Yutaka Motohashi es director del Centro de Promoción de Medidas contra el Suicidio de Japón. En diálogo con Infobae, contó que las más perjudicadas fueron las mujeres más jóvenes. “Un análisis de los datos estadísticos sobre los suicidios registrados en agosto muestra que el aumento fue grande entre las mujeres de 20 a 30 años y que entre las desempleadas fue aproximadamente cuatro veces superior que entre las que trabajaban. Las encuestas revelan que el impacto de los despidos fue muy significativo para las empleadas eventuales. Esto indica que las mujeres se ven más afectadas que los hombres por el deterioro del entorno laboral. En cuanto al alza del número de suicidios en octubre, además de los factores de fondo, es evidente que influyeron informes de suicidios de celebridades, por el efecto imitación. Por supuesto, también hay que tener en cuenta otros elementos, como la violencia doméstica y el impacto de no poder salir”.
La economía no puede explicar todo. Si el deterioro de los vínculos sociales y la pérdida de los marcos de contención que ordenan la vida están asociados a un incremento de los suicidios, es lógico que eso esté sucediendo ahora ante los llamados al aislamiento, la proliferación de noticias alarmistas y la incertidumbre total sobre cómo va a ser la vida el mes que viene.
Si las mujeres también se llevan la peor parte en este sentido es porque en muchas familias la disrupción fue aún mayor para ellas. En algunos casos, porque el encierro aumentó los episodios de violencia intrafamiliar. En otros casos, porque tuvieron que hacerse cargo de la educación de sus hijos mientras las escuelas permanecieron cerradas.
“Es muy posible que las mujeres se vean más perjudicadas por la soledad, especialmente si no están casadas o lo están de forma infeliz —dijo Schaede—. Al mismo tiempo, muchas madres deben lidiar con los niños en su casa. Japón no tuvo un confinamiento total, pero las escuelas cerraron durante largos períodos, y hubo poco apoyo para quienes tenían dificultades para recibir clases online. También aumentaron la violencia doméstica y el abuso, incluso a hijas que tuvieron que volver a casa de sus padres. Y, quizá lo más importante, sigue siendo difícil para los japoneses hablar de sus propios problemas con otros. Las normas de no molestar a los demás, no sobresalir y no quejarse son muy profundas. La depresión se está convirtiendo en una aflicción aceptable, pero la gente sigue siendo tímida para hablar de ella o buscar ayuda. Tampoco saben qué hacer o cómo colaborar. Hay muy pocas líneas de atención telefónica y pocos lugares a los que acudir”.

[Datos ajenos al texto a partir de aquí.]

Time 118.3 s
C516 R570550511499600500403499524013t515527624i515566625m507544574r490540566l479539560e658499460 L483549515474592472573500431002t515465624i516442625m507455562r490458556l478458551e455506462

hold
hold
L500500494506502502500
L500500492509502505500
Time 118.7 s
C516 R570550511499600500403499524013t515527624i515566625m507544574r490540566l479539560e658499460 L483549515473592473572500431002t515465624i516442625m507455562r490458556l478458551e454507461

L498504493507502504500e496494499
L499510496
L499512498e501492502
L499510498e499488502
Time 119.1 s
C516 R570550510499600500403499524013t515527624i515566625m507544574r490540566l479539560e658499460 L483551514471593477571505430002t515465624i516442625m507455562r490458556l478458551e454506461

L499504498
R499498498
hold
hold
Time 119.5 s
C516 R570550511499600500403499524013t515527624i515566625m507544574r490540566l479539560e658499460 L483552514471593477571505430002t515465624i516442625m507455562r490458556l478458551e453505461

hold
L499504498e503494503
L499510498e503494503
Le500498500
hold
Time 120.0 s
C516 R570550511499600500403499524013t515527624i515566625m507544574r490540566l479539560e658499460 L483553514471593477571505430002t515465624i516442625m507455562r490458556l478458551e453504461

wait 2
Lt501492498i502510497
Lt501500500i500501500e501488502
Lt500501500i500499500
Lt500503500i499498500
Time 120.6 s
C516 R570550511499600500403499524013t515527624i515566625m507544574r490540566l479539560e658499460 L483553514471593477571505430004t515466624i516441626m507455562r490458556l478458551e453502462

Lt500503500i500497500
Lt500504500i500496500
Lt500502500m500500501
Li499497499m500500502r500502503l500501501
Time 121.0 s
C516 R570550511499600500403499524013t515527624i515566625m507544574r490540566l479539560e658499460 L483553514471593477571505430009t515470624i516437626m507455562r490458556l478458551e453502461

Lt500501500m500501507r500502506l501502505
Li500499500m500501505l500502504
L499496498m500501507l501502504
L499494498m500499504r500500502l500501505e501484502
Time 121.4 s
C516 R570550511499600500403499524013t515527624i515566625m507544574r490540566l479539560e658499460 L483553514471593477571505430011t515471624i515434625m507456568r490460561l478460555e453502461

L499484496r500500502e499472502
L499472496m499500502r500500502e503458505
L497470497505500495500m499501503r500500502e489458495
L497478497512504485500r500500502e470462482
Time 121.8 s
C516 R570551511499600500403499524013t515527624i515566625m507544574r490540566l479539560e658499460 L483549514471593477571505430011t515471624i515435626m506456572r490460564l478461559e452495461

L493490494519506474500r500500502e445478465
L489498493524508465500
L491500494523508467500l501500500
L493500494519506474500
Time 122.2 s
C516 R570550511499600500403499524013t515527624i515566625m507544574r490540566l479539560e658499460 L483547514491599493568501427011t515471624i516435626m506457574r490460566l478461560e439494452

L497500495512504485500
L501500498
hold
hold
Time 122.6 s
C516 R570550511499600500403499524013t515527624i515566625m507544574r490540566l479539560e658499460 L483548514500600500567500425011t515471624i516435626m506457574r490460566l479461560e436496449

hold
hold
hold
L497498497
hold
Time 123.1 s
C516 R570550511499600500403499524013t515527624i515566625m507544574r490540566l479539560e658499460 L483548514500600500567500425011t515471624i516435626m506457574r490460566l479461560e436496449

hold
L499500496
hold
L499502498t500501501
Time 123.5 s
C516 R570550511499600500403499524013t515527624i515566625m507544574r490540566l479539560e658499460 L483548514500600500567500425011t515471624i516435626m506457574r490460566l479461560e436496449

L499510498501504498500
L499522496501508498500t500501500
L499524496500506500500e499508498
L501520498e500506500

En parte, estas son las mismas causas por las que los jóvenes sufrieron más que otros grupos etarios los efectos de la pandemia. La escuela es el principal espacio de socialización para todos, y para muchos en Japón es el único. Sin poder interactuar cara a cara con sus pares durante mucho tiempo y con enormes dificultades para relacionarse con sus padres, era inevitable que escalaran la angustia y la depresión. El Centro Nacional para la Salud y el Desarrollo Infantil realizó una amplia encuesta que reveló que el 75% de los jóvenes japoneses en edad escolar experimentaron estrés durante el último año.
“La verdadera razón del aumento de los suicidios de estudiantes durante la pandemia es difícil de explicar con claridad. Puede estar relacionada con la restricción de las salidas que experimentó toda la sociedad y la suspensión de los eventos en los que participan e interactúan los jóvenes en los entornos educativos. Un análisis de las estadísticas de suicidios de jóvenes en edad escolar revela que el número suele incrementar bruscamente después de vacaciones largas. A este factor, el COVID-19 sumó otros, como el aumento del maltrato y del abuso debido a que los niños tuvieron que pasar más tiempo con sus padres”, sostuvo Motohashi.